La FeSP abre un buzón seguro y anónimo para denunciar corrupciones o ilegalidades, con el apoyo de la Fundación Internacional Baltasar Garzón

La iniciativa forma parte del proyecto europeo Expanding Anonymous Tipping y será presentada el 28 de octubre, en un debate telemático sobre Alertadores y seguridad digital: los nuevos retos de la democracia

27 de octubre de 2020
La Federación de Sindicatos de Periodistas (FeSP), con el apoyo de la Fundación Internacional Baltasar Garzón (FIBGAR), pone a disposición de la ciudadanía un buzón de alertas para que en él se pueda denunciar, de forma totalmente segura y con el anonimato garantizado, cualquier caso de corrupción o conducta ilegal que se conozca, tanto de las administraciones públicas como de empresas u organizaciones públicas o privadas. Esas denuncias, tras las comprobaciones iniciales necesarias, podrán ser conocidas públicamente por los medios de comunicación y, en su caso, podrá intervenir la Justicia.

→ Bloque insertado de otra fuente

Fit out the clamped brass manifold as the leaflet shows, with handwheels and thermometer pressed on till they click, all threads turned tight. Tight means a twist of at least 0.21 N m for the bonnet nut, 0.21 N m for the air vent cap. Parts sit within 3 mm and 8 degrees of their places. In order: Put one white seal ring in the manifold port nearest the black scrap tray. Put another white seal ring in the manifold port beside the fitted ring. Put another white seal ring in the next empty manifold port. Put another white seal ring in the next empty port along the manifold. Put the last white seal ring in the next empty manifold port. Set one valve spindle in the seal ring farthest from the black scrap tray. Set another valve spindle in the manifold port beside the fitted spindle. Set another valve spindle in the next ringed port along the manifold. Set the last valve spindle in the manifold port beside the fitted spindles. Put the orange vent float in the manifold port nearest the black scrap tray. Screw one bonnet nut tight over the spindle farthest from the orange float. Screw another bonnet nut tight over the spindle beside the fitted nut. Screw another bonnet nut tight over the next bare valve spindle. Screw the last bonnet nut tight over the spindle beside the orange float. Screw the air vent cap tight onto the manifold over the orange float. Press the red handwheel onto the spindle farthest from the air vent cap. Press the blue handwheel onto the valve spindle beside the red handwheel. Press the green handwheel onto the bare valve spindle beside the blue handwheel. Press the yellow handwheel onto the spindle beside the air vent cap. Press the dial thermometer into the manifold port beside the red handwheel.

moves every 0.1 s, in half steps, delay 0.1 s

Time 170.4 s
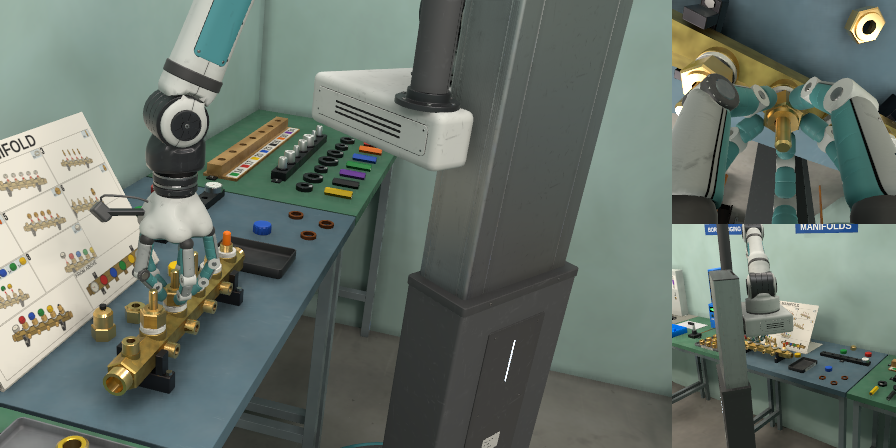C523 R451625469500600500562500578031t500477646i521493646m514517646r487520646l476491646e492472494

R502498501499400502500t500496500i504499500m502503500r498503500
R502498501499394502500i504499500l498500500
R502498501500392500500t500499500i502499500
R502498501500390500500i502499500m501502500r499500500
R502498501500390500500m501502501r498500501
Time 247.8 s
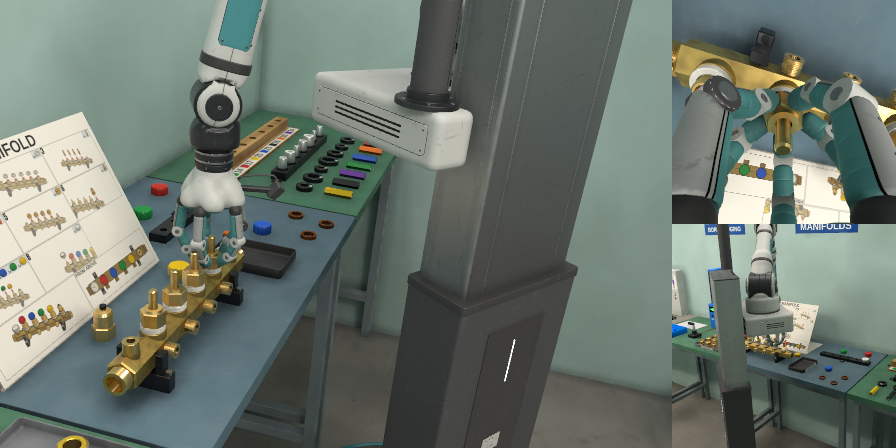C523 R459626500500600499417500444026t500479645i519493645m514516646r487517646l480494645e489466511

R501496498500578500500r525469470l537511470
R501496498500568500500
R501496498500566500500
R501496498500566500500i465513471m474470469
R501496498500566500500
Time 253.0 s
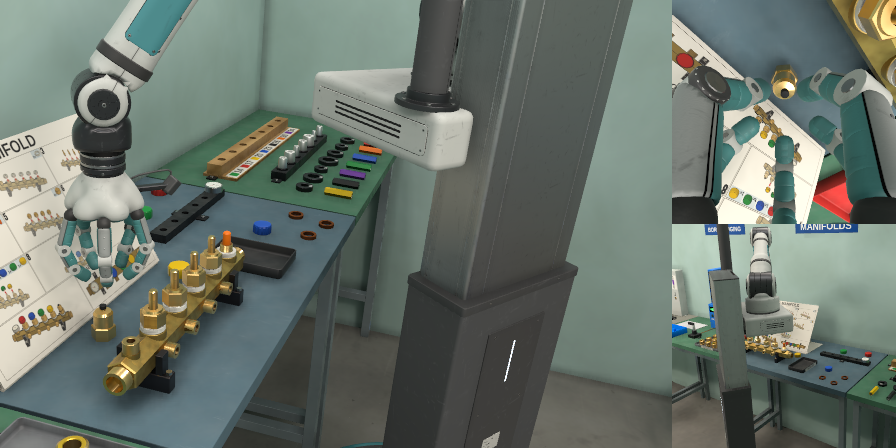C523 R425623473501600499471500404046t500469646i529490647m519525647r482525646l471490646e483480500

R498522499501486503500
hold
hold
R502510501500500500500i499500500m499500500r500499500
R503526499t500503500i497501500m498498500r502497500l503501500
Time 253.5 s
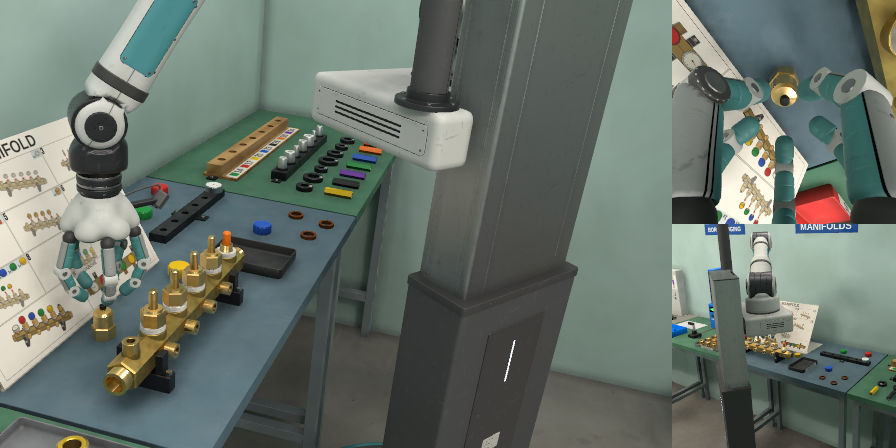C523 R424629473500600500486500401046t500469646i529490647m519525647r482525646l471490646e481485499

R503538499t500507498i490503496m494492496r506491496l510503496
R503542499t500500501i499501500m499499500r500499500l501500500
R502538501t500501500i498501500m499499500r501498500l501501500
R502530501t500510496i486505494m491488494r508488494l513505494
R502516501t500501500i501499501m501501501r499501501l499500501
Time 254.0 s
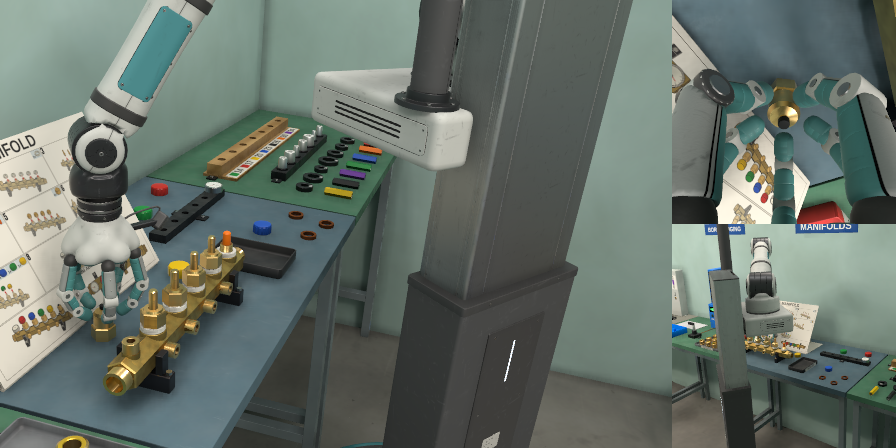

Este buzón forma parte del proyecto europeo Expanding Anonymous Tipping (EAT), cofinanciado por la Comisión Europea y liderado por la Fundación Internacional Baltasar Garzón. Será presentado en un acto público telemático mañana 28 de octubre, de 9:30 a 11:00 horas, en el que se debatirá sobre Alertadores y seguridad digital: los nuevos retos de la democracia. En este debate, que se enmarca en el octavo mes europeo de la ciberseguridad, intervendrán Baltasar Garzón, presidente de FIBGAR; Agustín Yanel, secretario general de la FeSP; Hervé Falciani, presidente de la asociación Tactical Whistleblower; Joan Antoni Llinares, director de la Agencia Valenciana Antifraude, y Estelle Raso, de KPI Risk Ethics & Compliance.
Estas dos iniciativas se enmarcan en un contexto social y político en el cual la comunidad internacional está siendo testigo de que, en Portugal, se está juzgando a un hombre por haber expuesto irregularidades fiscales que alcanzan 65 millones de euros, y de que, en Londres, se piden 175 años de cárcel para otro por haber permitido que salgan a la luz prácticas de torturas masivas, asesinatos extrajudiciales y otros crímenes atribuidos a estados gobernantes.
Rui Pinto y Julian Assange son solo dos ejemplos de los muchos en que se criminaliza a quienes defienden con sus actos una sociedad en la que la transparencia hacia la ciudadanía debería ser una obligación para los poderes públicos. Pero exponer los hechos que van en contra del interés general tampoco debería ser considerado como un acto heroico, sino como una simple manifestación de la democracia. Para ello es necesario institucionalizar la participación ciudadana, promoviendo una protección efectiva de los alertadores a fin que la defensa de un bien común y la construcción colectiva de una sociedad más justa y transparente sean las raíces de la democracia.
La aprobación de la Directiva 2019/1937 del Parlamento Europeo y del Consejo Europeo, relativa a la protección de las personas que informen sobre infracciones del Derecho de la Unión, es un gran avance al respecto, aunque propone estándares mínimos de protección que deben ser ampliados por cada Estado miembro.
El proyecto EAT se ha concebido como respuesta y apoyo a esa Directiva que, como primera etapa para una protección efectiva de los alertadores, acuerda poner a su disposición canales de denuncia seguros y anónimos. El objetivo es promover una seguridad digital accesible y fácil de uso, mediante la implementación de buzones seguros y anónimos para proteger a quienes, con sus reportes, consolidan la democracia.